WATCH: Seth Moniz Sticks Huge Backflip At New Texas Wave Pool

A few days ago, as the Founders Cup went down in Lemoore, American Wave Machines unveiled their brand new wave pool in Texas.

The pool functions more like the Japan and Dubai based pools that dominated the pre KSWC and Wavegarden age, with large air chambers rather than a plough. Jamie O’Brien and Cheyne Magnussen collaborated with the engineers to design the various wave types, setting out to create much more variety than those offered by their rival technologies:

“We are going to get lefts that spit, rights that spit, ramps, and draining sections.” JOB told Stab “We even made a wave that looked just like the wedge. Whatever you can dream of you can build with this. Using the prototype we made waves ranging from points to hollow rampy stuff. I’m so excited to be involved in it.”

A few days ago, during the Founders Cup, the company released a video of a long glassy emerald barrel in what many saw as a thunder-stealing attempt akin to Slaters initial unveiling, which took place directly after a De Souza’s world title. The hype didn’t quite match up though, until the following clip of Seth Moniz sticking a huge backflip at the pool surfaced on instagram earlier today:

Ever since the wave pool arms race began, the world has been waiting for the technology than can provide high quality, consistent air sections and while the Dubai pool came close, its proximity to the world’s major surf zones meant it never really made a dent in the progression of our sport. However, having a wave like this in US could be a real game changer.
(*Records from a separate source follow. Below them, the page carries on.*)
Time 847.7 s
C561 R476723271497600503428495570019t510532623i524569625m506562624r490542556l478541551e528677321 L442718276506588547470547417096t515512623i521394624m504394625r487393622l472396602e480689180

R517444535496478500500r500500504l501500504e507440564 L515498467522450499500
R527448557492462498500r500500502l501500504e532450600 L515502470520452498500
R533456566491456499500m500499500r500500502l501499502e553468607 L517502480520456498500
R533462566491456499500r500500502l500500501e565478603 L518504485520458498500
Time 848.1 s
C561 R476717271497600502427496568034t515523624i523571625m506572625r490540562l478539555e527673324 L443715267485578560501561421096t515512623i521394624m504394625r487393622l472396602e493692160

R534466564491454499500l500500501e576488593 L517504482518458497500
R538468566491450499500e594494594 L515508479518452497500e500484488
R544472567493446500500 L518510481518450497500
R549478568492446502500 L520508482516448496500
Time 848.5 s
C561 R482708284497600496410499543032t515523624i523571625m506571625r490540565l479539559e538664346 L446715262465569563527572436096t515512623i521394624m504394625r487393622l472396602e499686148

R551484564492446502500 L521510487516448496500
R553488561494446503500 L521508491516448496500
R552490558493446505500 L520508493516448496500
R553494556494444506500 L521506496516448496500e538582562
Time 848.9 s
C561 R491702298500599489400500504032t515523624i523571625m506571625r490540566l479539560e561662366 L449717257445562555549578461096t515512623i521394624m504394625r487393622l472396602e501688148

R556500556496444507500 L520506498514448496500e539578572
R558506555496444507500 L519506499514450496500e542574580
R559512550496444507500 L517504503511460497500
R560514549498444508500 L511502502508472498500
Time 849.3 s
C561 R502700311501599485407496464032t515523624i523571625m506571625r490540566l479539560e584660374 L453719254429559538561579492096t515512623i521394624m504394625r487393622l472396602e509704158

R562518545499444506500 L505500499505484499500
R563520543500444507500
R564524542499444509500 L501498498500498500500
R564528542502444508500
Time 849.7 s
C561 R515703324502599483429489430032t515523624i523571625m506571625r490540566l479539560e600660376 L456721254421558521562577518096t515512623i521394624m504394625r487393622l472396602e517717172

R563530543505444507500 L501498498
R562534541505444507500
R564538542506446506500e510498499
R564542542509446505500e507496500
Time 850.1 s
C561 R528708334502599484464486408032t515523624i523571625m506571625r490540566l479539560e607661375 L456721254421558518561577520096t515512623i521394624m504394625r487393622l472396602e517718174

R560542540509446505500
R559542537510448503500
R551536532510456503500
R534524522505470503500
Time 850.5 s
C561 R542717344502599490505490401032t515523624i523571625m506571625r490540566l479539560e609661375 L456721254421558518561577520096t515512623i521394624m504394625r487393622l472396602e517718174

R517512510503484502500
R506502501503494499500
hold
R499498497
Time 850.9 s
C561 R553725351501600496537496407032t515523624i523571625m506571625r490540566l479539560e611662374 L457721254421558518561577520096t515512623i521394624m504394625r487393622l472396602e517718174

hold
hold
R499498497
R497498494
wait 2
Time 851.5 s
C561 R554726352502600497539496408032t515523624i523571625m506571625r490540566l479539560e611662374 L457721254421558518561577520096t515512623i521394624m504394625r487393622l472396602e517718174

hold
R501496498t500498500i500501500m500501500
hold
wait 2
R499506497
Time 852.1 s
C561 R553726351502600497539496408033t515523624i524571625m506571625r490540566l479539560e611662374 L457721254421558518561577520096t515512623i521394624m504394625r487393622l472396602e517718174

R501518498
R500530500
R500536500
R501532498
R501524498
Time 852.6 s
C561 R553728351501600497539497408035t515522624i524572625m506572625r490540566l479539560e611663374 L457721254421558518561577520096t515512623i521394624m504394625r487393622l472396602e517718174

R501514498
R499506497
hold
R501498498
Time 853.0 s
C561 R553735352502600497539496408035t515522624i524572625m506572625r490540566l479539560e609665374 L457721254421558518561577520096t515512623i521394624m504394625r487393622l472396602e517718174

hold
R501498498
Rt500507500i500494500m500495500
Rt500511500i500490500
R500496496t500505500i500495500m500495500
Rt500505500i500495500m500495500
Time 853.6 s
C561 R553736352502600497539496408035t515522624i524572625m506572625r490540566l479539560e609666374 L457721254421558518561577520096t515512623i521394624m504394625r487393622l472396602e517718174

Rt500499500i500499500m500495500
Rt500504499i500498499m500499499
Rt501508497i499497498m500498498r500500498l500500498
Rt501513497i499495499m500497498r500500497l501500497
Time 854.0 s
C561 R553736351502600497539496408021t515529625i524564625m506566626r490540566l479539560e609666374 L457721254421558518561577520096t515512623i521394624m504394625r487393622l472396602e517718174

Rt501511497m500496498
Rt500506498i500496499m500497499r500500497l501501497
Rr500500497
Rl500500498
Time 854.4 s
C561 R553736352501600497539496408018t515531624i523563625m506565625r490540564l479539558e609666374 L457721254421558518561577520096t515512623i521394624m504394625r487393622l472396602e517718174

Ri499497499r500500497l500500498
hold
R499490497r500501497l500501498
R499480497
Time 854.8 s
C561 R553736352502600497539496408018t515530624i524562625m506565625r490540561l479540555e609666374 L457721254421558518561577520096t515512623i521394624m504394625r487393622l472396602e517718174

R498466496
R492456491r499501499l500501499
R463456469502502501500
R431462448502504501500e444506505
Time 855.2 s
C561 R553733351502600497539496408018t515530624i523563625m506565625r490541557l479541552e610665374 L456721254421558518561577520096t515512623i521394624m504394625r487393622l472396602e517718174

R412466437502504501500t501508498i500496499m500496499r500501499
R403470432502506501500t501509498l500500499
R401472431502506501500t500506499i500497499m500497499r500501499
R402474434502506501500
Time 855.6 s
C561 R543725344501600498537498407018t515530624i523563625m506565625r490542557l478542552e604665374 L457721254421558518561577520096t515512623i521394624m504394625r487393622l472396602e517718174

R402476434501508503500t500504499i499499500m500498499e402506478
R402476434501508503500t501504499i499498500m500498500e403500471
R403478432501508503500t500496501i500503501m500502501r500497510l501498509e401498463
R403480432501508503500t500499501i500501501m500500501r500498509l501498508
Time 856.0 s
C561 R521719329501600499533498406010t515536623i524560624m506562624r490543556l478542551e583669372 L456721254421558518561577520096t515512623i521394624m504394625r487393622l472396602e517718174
“As the pools get better, the surfers are going to get better with it,” John John told us last year on the subject “and it’s pretty amazing when you’re on that wave in the pool and you know that section’s coming every time, and so you can really start to think about it and almost break down every part, over and over, and go back out and try it again and again.”

“Like Kelly’s wave right now is an amazing wave, but it’s not big enough for that stuff yet,” he continued. “You need a bigger wave than that. You watch the guys on the vert ramps in skating and the big half pipes in snowboarding and they’re going fast and they’ve got a lot of airtime and you need that airtime, you need that speed, you need that power.”

Watching the above clip it seems like the new pool offers surfers much more of the kind of speed and air time required to really try new stuff and we can’t wait to see the spins, grabs and flips that are bound to unfold out there in the coming years.

Perhaps, in ten years when all the best aerialists in the world come from Texas, we’ll look back on this as a truly seminal moment in our sport’s history.